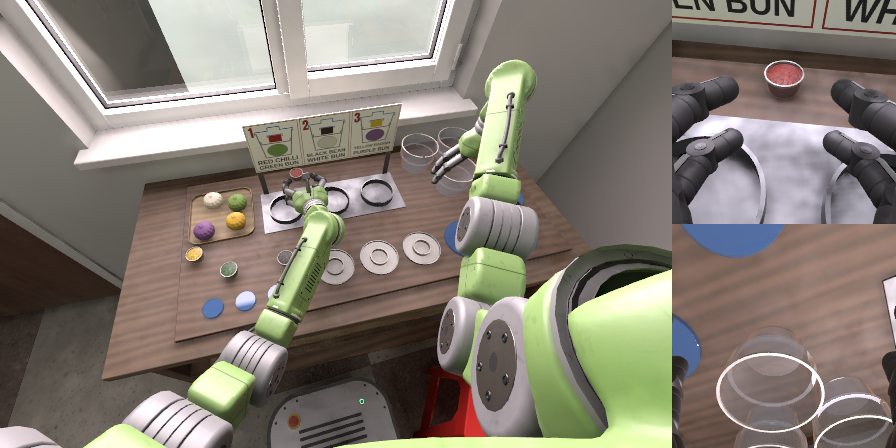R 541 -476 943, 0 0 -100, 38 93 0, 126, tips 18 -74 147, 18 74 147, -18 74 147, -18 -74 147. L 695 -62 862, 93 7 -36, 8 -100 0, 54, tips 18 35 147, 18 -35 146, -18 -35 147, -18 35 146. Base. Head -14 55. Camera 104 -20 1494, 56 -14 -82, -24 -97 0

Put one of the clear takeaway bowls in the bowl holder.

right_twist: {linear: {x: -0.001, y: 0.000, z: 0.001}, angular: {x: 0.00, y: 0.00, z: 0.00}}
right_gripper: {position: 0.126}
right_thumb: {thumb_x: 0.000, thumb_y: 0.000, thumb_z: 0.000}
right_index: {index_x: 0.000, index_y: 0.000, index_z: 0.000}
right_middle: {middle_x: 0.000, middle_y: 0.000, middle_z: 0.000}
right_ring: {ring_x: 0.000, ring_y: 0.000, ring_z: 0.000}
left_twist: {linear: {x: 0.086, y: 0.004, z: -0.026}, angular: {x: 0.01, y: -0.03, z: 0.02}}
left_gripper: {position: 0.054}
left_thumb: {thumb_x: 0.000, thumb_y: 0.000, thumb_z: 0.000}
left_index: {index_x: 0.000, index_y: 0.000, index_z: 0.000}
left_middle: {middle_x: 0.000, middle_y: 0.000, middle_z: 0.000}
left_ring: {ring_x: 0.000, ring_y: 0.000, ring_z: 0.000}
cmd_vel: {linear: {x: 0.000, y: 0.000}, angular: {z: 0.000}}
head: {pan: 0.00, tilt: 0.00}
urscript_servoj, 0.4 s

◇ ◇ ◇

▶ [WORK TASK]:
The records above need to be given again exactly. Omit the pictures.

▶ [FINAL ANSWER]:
R 541 -476 943, 0 0 -100, 38 93 0, 126, tips 18 -74 147, 18 74 147, -18 74 147, -18 -74 147. L 695 -62 862, 93 7 -36, 8 -100 0, 54, tips 18 35 147, 18 -35 146, -18 -35 147, -18 35 146. Base. Head -14 55. Camera 104 -20 1494, 56 -14 -82, -24 -97 0

Put one of the clear takeaway bowls in the bowl holder.

right_twist: {linear: {x: -0.001, y: 0.000, z: 0.001}, angular: {x: 0.00, y: 0.00, z: 0.00}}
right_gripper: {position: 0.126}
right_thumb: {thumb_x: 0.000, thumb_y: 0.000, thumb_z: 0.000}
right_index: {index_x: 0.000, index_y: 0.000, index_z: 0.000}
right_middle: {middle_x: 0.000, middle_y: 0.000, middle_z: 0.000}
right_ring: {ring_x: 0.000, ring_y: 0.000, ring_z: 0.000}
left_twist: {linear: {x: 0.086, y: 0.004, z: -0.026}, angular: {x: 0.01, y: -0.03, z: 0.02}}
left_gripper: {position: 0.054}
left_thumb: {thumb_x: 0.000, thumb_y: 0.000, thumb_z: 0.000}
left_index: {index_x: 0.000, index_y: 0.000, index_z: 0.000}
left_middle: {middle_x: 0.000, middle_y: 0.000, middle_z: 0.000}
left_ring: {ring_x: 0.000, ring_y: 0.000, ring_z: 0.000}
cmd_vel: {linear: {x: 0.000, y: 0.000}, angular: {z: 0.000}}
head: {pan: 0.00, tilt: 0.00}
urscript_servoj, 0.4 s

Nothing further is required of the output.